‘Comportamento parcial de Moro causou série de prejuízos ao país’, afirma advogado sobre ação popular

Fabiano Silva dos Santos cita perda estimada de R$ 143 bilhões e fala em ‘oportunidade’ para que o ex-ministro e procuradores prestarem ‘contas à sociedade’

  • Por Jovem Pan
  • 25/05/2022 08h29 - Atualizado em 25/05/2022 09h03
Reprodução/Pânico Sergio Moro no estúdio do Morning Show Em nota, Sergio Moro afirmou que ação é “risível” e falou em “inversão de valores”
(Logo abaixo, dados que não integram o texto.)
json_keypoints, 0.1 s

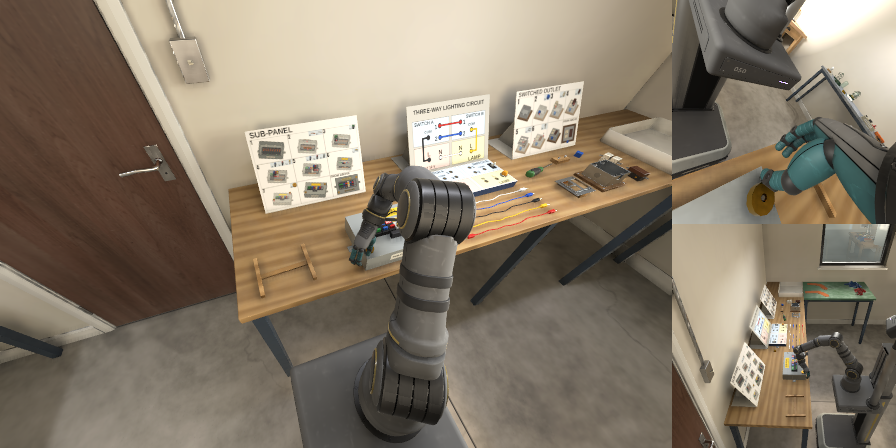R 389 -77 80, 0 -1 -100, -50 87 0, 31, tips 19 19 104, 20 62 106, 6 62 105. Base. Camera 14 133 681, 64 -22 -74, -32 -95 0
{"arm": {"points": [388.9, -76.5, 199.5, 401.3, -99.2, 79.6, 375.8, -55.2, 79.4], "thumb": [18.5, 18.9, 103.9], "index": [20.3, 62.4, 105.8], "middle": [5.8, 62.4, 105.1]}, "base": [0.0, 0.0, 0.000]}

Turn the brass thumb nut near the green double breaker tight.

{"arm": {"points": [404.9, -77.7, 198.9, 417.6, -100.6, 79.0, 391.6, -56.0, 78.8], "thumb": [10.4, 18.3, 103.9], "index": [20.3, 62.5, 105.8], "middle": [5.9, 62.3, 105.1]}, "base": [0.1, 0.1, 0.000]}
O ex-juiz Sergio Moro (União) deve ser responsabilizado e ressarcir os prejuízos causados pela Operação Lava Jato ao Brasil. É o que defende uma ação popular aceita pelo juiz federal Charles Renaud Frazão de Morais, que pede indenização por parte do ex-ministro por irregularidades cometidas na força-tarefa. A avaliação é que o comportamento parcial do ex-juiz causou uma “série de prejuízos ao país”, explica o advogado Fabiano Silva dos Santos, coordenador do Prerrogativas e um dos responsáveis pela ação. “O ex-juiz foi declarado suspeito e parcial pelo STF, esse comportamento do ex-juiz e de alguns procuradores causou uma série de prejuízos ao país. Eles alegam que recuperaram R$ 5 bilhões, mas os prejuízos estimados, tem estudos que citam, são de R$ 143 bilhões. São prejuízos muito grandes que a operação trouxe para o país. Então, nada mais natural que respondam também, é boa oportunidade para que eles prestem contas à sociedade sobre essa atuação”, defendeu o advogado, em entrevista ao Jornal da Manhã, da Jovem Pan News, nesta quarta-feira, 25.
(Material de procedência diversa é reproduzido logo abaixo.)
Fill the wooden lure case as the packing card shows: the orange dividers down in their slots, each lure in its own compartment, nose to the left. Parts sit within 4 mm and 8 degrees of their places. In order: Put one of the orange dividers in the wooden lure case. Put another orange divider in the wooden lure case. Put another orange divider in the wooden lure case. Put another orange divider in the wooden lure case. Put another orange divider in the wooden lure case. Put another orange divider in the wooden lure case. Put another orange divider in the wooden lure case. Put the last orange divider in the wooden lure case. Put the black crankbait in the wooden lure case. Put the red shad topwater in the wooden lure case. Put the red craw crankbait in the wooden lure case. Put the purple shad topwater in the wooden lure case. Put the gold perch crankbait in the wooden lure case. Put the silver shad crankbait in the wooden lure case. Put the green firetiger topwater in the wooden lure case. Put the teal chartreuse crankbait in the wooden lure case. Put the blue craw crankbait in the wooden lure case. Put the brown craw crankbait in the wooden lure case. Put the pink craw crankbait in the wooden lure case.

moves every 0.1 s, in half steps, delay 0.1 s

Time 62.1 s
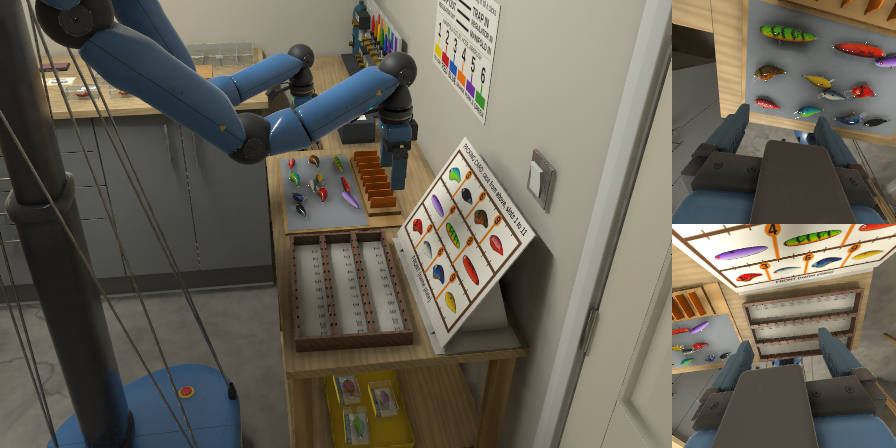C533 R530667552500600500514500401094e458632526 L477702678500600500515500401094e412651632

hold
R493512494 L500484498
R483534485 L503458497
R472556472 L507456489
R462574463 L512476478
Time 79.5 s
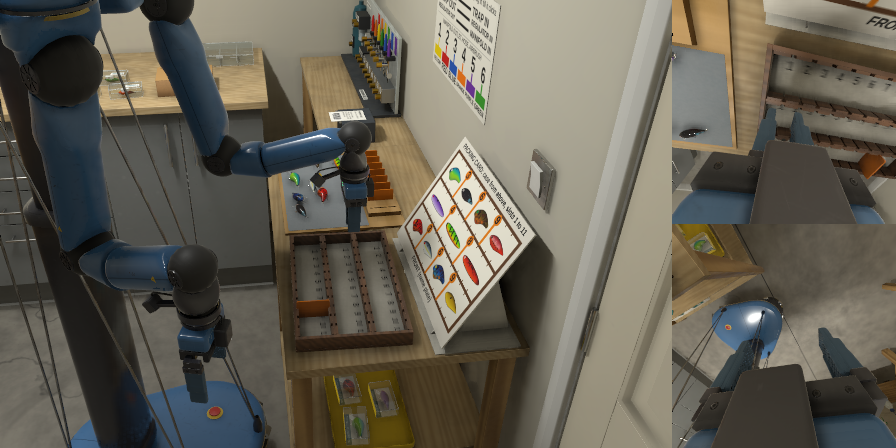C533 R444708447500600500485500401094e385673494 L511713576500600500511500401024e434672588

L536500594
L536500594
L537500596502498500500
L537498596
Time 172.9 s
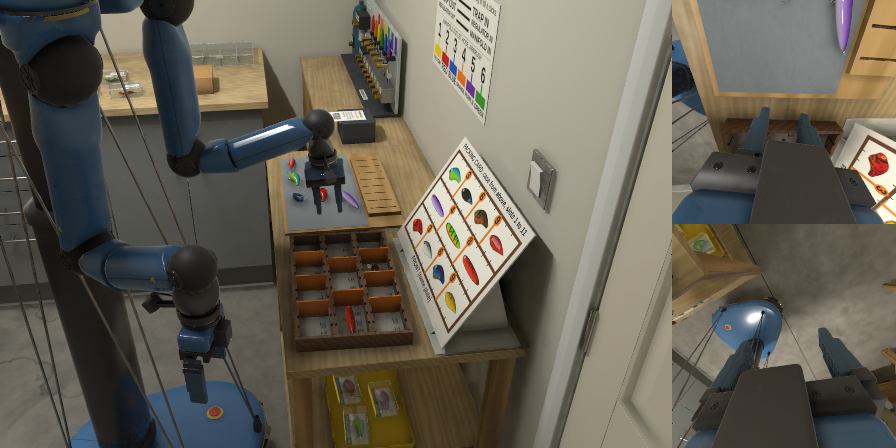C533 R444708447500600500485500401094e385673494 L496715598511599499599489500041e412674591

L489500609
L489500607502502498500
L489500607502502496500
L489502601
Fabiano Silva dos Santos mencionou que “diversos setores foram destruídos” pelo que chamou de “comportamento anômalo” do ex-juiz e alguns procuradores, entre eles o segmento da construção civil, com impacto para construtoras que atuavam no exterior, assim como no setor de óleo e gás e de fertilizantes. “Não se trata de combate à corrupção, combate à corrupção deve existir, mas tem que ter mecanismos que preservem a saúde das empresas e a Lava Jato não se preocupou com isso”, acrescentou, reforçando que preservar a saúde financeira das empresas também deveria ser um dos nortes da força-tarefa. “A gente não pode destruir aquilo que gera empregos”, concluiu.

A ação popular contra o Sergio Moro foi assinada por parlamentares do Partido dos Trabalhadores: Rui Falcão (SP), Erika Kokay (DF), Natália Bonavides (RN), José Nobre Guimarães (CE) e Paulo Pimenta (RS). Com a decisão do juiz federal Charles Renaud Frazão de Morais, o ex-ministro da Justiça se tornou réu. “Recebo a inicial. Cite-se o Réu. Intime-se o Ministério Público Federal para que tenha ciência da demanda”, escreveu o magistrado. Em nota, Sergio Moro afirmou que ação é “risível” e falou em “inversão de valores”.  “Todo mundo sabe que o que prejudica a economia é a corrupção e não o combate a ela”, mencionou, prometendo se defender, assim que citado.